Ruff: A fast Python linter, written in Rust

jwilk · on Feb 14, 2023

Discussed in 2022: https://news.ycombinator.com/item?id=32666035 (46 comments)

charliermarsh · on Feb 14, 2023

Didn't expect to see this here but I'll take this opportunity to say thank you to all the contributors and to anyone that's given Ruff a try.

I'm around if anyone has questions.

phodge · on Feb 14, 2023

First of all, this sounds like an amazing project. My workplace runs isort+flake8 in pre-commit hooks, so making these even 10x faster would be a huge quality of life improvement for us.

Personally I'm interested to hear from you what are the specific reasons you can't achieve this kind of performance with CPython.

Usually the major factors are: A) python's generalised data structures (int, list, etc); B) extra overhead of common operations like reading a variable value, calling a function or iterating over a collection; C) no real multithreading (i.e. the GIL); D) lack of control over memory management.

I'd love to know if there's anything else that makes Python that much slower.

charliermarsh · on Feb 14, 2023

It's mostly the reasons you've hit on but I'll try to add some color to them based on my experience with Ruff.

1. The "fearless concurrency" that you get with Rust is a big one though.
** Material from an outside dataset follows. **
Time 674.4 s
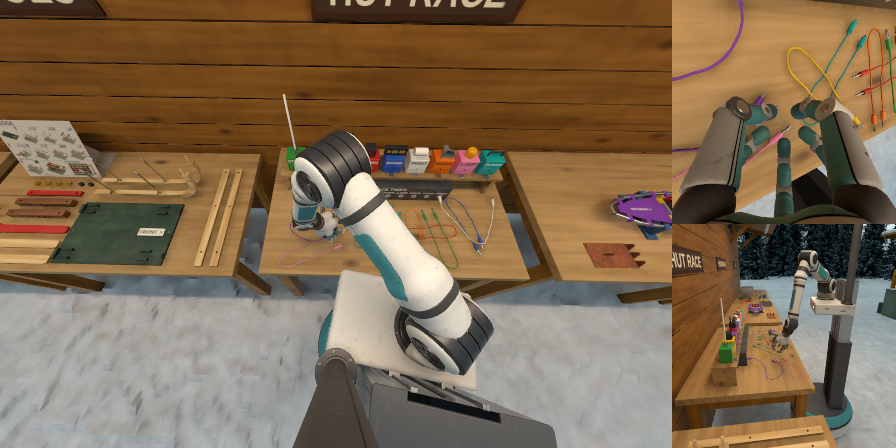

Ruff has a really simple parallelism model right now (each file is a separate task), but even that goes a long way. I always found Python's multi-processing to be really challenging -- hard to get right, but also, the performance characteristics are often confusing and unintuitive to me.

2. Ruff performs very few allocations, and Rust gives us the level of control to make that possible. (I'd like to perform even fewer...) We tokenize each file once, run some checks over that stream, parse it into an AST, run some checks over that AST, and with a few exceptions, the only allocations outside of that process are for the Violation structs themselves.

3. Related to the above (and this would be possible with CPython too), by shipping an integrated tool, we can consolidate a lot of work that would otherwise be duplicated in a more traditional setup. If you're using a bunch of disparate tools, and they all need a tokenized representation, or they all need the AST, then they're all going to repeat that work. With Ruff, we tokenize and parse once, and share that representation across the linter.

4. Again possible with CPython, but in Ruff, we take a lot of care to only do the "necessary" work on a given invocation. So if you have the isort rules enabled, we'll do the work necessary to sort your imports; but if you don't, we skip that step entirely. It sounds obvious, but we try to extend this "all the way down": so if you have a subset of the pycodestyle rules enabled, we'll avoid running any of the expensive regexes that would be required to power the ignored rules.

drcongo · on Feb 15, 2023

I'd like to thank everyone involved in making it. I've been using it for a couple of months and absolutely love it.

twalla · on Feb 14, 2023

I was working with my team recently to build a standardized python project boilerplate and came across Ruff - the one thing I really liked, apart from the speed, was that I could finally have my linting config in pyproject.toml, which the flake8 project seems to have some kind of aversion to.

claytonjy · on Feb 14, 2023

This is how I judge python tools these days. I will not use most tools that offer no ability to configure with pyproject (except pre-commit), and will look for alternatives if you can use pyproject but the docs seem to discourage it.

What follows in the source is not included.